Pingback: Rainy-Day Roundup (AWS cloud Fail) – Opinionated
Pingback: Amazon に起こった大規模ダウンタイムを分析する – Data Center Knowledge « Agile Cat — in the cloud with openness
Pingback: Computed·By
This is great guide to configuring AWS for availability zone outages, but AWS have also suffered entire REGIONAL outages which affect all availability zones in a specific region (e.g. August 8, 2011 in US East Region). Here’s Amazon’s update on that situation for information:
“We wanted to provide more detail on the internet connectivity event that occurred from 7:25 PM PDT to 7:55 PM PDT on August 8th in our US East Region. The event affected connectivity between three different Availability Zones and the internet.
The issue happened in the networks that connect our Availability Zones to the internet. All Availability Zones must have network connectivity to the internet and to each other (to enable a customers resources in one Availability Zone to communicate with resources in other Availability Zones). Our border and Availability Zone networks use standard routing protocols both to isolate themselves from potential failure in other Availability Zones and to assure continued connection to other Availability Zones or the internet in the face of a failure in any portion of our network. To prevent network issues in one Availability Zone from impacting any of our other Availability Zones, we use a network routing architecture we refer to as north/south. Northern routers are at the border, facing toward the internet. Southern routers are part of individual Availability Zones. To prevent Availability Zones from being able to impact each others routes to the internet, we use standard routing protocols to prevent southern routers in one Availability Zone from advertising internet routes to any other southern router in another Availability Zone. Southern routers are also prohibited from telling northern routers what routes to use. This causes routes to only propagate from north to south.
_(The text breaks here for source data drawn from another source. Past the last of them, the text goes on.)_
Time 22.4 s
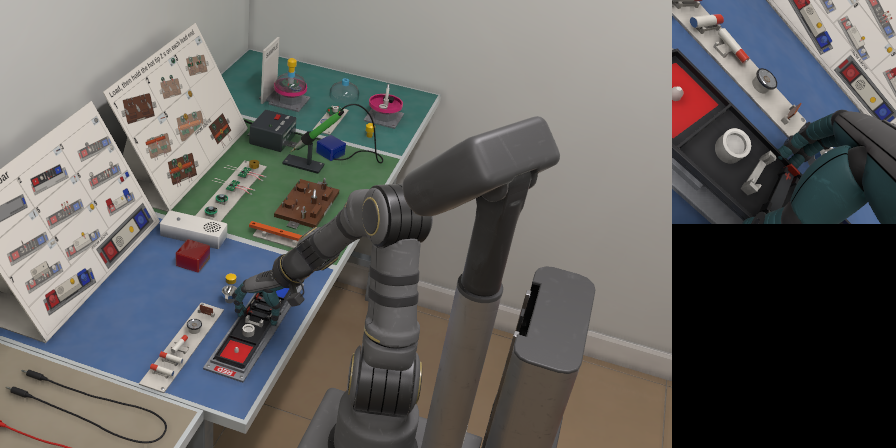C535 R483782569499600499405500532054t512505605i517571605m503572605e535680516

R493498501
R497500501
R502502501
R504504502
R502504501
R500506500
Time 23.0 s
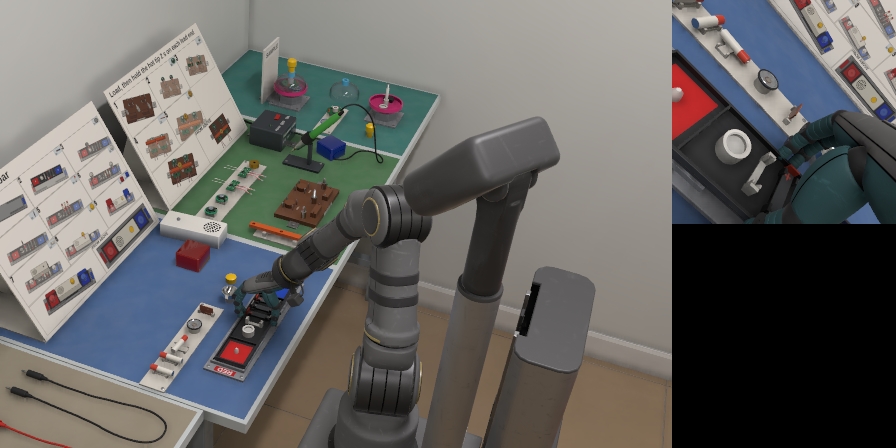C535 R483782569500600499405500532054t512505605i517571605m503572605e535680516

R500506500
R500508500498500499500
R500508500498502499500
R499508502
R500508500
The event began when a southern router inside one of our Availability Zones briefly stopped exchanging route information with all adjacent devices, going into an incommunicative state. Upon re-establishing its health, the router began advertising an unusable route to other southern routers in other Availability Zones, deviating from its configuration and bypassing the standard protocol restriction on how routes are allowed to flow. The bad default internet route was picked up and used by the routers in other Availability Zones. Internet traffic from multiple Availability Zones in US East was immediately not routable out to the internet through the border. We resolved the problem by removing the router from service.
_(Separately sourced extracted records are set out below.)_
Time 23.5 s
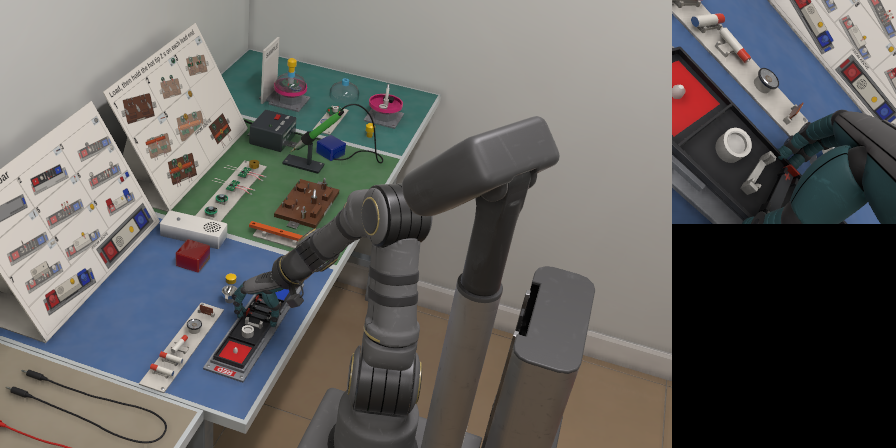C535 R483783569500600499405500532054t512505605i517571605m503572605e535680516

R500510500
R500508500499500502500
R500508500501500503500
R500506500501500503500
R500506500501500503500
We immediately identified that there were no human accesses or automated changes applied to that router. We also have hundreds of thousands of hours of operating experience with this particular router software and hardware configuration. As a result, we had a strong hypothesis that there was an unusual router software failure causing the router to violate the routing protocol. As might have been expected (given the long successful experience we’ve had with this configuration), reproducing the software failure was difficult. Late Wednesday night, working closely with the supplier of this router, we were able to reproduce the behavior and locate the software bug. It confirmed our hypothesis of protocol violation. We’ve developed a mitigation that can both prevent transmittal of a bad internet route and prevent another router from incorporating that route and using it. We’ve tested the mitigation thoroughly and are carefully deploying it throughout our network following our normal change and promotion procedures.
We apologize for any impact this event may have caused our customers. We build with the tenet that even the most serious network failure should not impact more than one Availability Zone beyond the extremely short convergence times required by the network routing protocols. We will continue to work on eliminating any issues that could jeopardize that important tenet.”